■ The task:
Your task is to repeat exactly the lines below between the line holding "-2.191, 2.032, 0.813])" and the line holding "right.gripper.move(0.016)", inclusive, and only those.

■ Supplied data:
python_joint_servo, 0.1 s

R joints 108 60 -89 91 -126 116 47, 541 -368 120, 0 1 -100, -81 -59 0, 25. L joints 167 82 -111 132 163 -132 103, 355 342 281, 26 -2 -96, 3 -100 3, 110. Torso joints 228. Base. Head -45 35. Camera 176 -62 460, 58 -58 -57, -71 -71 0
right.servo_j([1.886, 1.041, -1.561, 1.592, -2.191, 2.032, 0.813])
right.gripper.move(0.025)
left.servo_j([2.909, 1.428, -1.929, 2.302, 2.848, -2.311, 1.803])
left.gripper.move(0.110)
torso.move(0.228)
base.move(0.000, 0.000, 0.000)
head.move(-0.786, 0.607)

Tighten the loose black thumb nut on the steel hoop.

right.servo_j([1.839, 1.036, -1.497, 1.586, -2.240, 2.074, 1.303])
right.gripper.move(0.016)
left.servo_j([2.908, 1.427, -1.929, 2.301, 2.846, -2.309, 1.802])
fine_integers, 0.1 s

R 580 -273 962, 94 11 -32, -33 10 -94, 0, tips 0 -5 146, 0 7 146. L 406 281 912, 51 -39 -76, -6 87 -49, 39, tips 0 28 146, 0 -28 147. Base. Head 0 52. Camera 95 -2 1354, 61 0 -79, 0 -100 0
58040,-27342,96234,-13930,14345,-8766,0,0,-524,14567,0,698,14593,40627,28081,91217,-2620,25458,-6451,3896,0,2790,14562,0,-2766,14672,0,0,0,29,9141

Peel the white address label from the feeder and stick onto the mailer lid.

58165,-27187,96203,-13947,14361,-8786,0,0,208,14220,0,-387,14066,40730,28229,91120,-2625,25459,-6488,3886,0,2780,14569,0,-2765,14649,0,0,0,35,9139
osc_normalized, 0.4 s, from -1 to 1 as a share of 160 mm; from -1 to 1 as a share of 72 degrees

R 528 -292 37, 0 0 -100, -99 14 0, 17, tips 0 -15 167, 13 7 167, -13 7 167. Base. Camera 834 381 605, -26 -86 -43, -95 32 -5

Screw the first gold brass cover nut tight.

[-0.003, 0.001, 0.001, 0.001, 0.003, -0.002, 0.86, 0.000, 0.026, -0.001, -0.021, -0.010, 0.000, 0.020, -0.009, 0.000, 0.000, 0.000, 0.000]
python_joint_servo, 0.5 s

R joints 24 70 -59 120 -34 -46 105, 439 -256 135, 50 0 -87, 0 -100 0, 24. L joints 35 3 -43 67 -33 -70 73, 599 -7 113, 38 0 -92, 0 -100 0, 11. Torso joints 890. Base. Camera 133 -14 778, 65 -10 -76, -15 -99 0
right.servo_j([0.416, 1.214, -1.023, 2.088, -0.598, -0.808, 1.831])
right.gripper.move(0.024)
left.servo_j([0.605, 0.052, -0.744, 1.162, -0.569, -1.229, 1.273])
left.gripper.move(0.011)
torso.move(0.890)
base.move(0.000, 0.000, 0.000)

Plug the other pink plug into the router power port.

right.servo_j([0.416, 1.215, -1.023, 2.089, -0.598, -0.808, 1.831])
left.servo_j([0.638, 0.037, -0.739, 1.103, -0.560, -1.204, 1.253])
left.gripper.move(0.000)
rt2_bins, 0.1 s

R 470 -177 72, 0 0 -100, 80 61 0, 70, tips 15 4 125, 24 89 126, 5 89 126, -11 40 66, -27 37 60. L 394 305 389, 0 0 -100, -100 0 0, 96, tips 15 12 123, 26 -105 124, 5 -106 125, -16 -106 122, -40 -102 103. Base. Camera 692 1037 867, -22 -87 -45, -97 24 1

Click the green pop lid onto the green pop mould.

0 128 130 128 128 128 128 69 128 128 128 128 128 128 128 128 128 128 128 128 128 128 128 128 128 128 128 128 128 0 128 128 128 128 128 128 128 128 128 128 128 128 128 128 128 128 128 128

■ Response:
right.servo_j([1.886, 1.041, -1.561, 1.592, -2.191, 2.032, 0.813])
right.gripper.move(0.025)
left.servo_j([2.909, 1.428, -1.929, 2.302, 2.848, -2.311, 1.803])
left.gripper.move(0.110)
torso.move(0.228)
base.move(0.000, 0.000, 0.000)
head.move(-0.786, 0.607)

Tighten the loose black thumb nut on the steel hoop.

right.servo_j([1.839, 1.036, -1.497, 1.586, -2.240, 2.074, 1.303])
right.gripper.move(0.016)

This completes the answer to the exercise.